Andyjones commented on this finding ...
... some people have known since the mid 70s that most DNA is transcribed into RNA, but sat on it because apparently they didn’t realise its significance ...

Now, to my mind the first point only underlines my original point about the cult of Darwinism (word defined according to the old-school, traditional and popular usage); that it can get in the way of the practice and dissemination of science, a dysteleological worldview which stagnates interest in trying to find function, something which has only recently been picked up again by ENCODE, and only then, Larry claims, because they don’t understand evolution.
It's true that most scientists were puzzled by this pervasive transcription but gradually they learned that a lot of it was introns and the rest was probably spurious transcription or junk RNA. They reached this conclusion because most of the transcripts were of very low abundance and were turned over (degraded) very rapidly.

I don't know where andyjones got the idea that scientist "sat on" the data. He seems to have made it up.

Andyjones says ....
The idea that (almost) everything gets transcribed sometimes but only by accident, is an explanation, but it is one that requires no investigation, and inspires no investigation. It is much more convincing to an already-convinced Darwinist than to anyone else. A Darwinist says, nah, there’s nothing here to be understood, stop looking. But to others, that would be a presumptuous ‘evolution-of-the-gaps’. Anyone who has reason to suspect teleology (meaning: engineering intent) is going to look just that little bit harder, and is going to see the importance of pervasive transcription just that little bit earlier.
Many scientists wanted to find a function for all of this RNA but they failed to do so. Meanwhile, other studies showed that much of our genome was probably junk DNA. This is about the time that scientists discovered pseudogenes (early 1980s) and discovered that half our genome was transposon pseudogenes (defective transposons). Experiments showed that a lot of pervasive transcription came from those regions of the genome suggesting that the transcripts were not functional.

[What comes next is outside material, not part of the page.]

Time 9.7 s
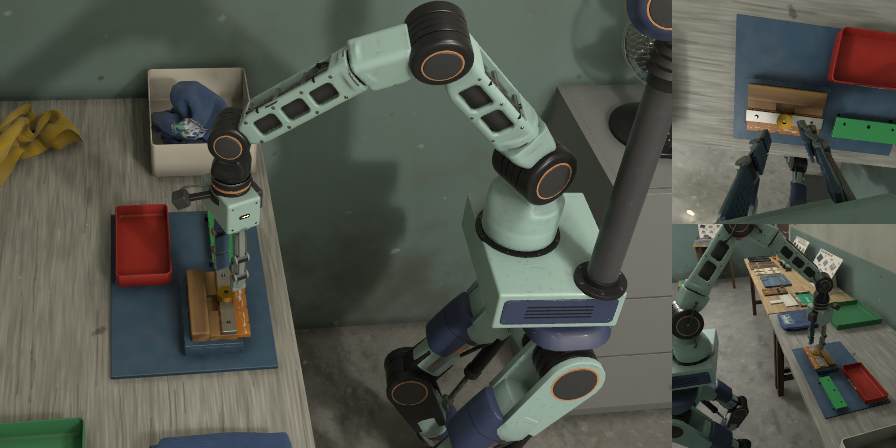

It's simply not true to claim that the junk RNA explanation was not based on solid evidence and it's not true to claim that it stifled investigation. It's also ironic that andyjones thinks that the "Darwinists" would give up looking for an explanation when they (Darwinists) were doing the exact opposite! It's those who prefer natural selection (Darwinists) who most wanted there to be a function for this RNA. They still do.
I wonder if we should not be a little angry that this was not popularised in the 70s! My fiancee, who has a recent biology degree, is now annoyed that this fact was kept from her … The Darwinian establishment seem to have buried it, exactly the kind of thing I wanted to warn against.
The existence of hnRNA was widely known in the 1970s. It was discussed in graduate courses when I was a student. By the late 1970s we were teaching this material to undergraduates.

By 1990, the general consensus was that most of the rapidly degraded nuclear transcripts were probably introns although it was still an open question. That's the view that Benjamin Lewin popularized in his textbook Genes IV in 1990. The next decade showed that this was wrong because hundreds and hundreds of ESTs (expressed sequence tags) were being sequenced and most of them could not be assigned to a known gene.


Holland, C. A., Mayrand, S. & Pederson, T. (1980) Sequence complexity of nuclear and messenger RNA in HeLa cells. J. Mol. Biol. 138:755–778.

Hough, B. R., Smith, M. J., Britten, R. J. & Davidson, E. H. (1975) Sequence complexity of heterogeneous nuclear RNA in sea urchin embryos. Cell 5:291–299.

Milcarek, C., Price, R. & Penman, S. (1974) The metabolism of a poly(A) minus mRNA fraction in HeLa cells. Cell 3:1–10.

Varley, J. M., Macgregor, H. C. & Erba, H. P. (1980) Satellite DNA is transcribed on lampbrush chromosomes. Nature 283:686–688.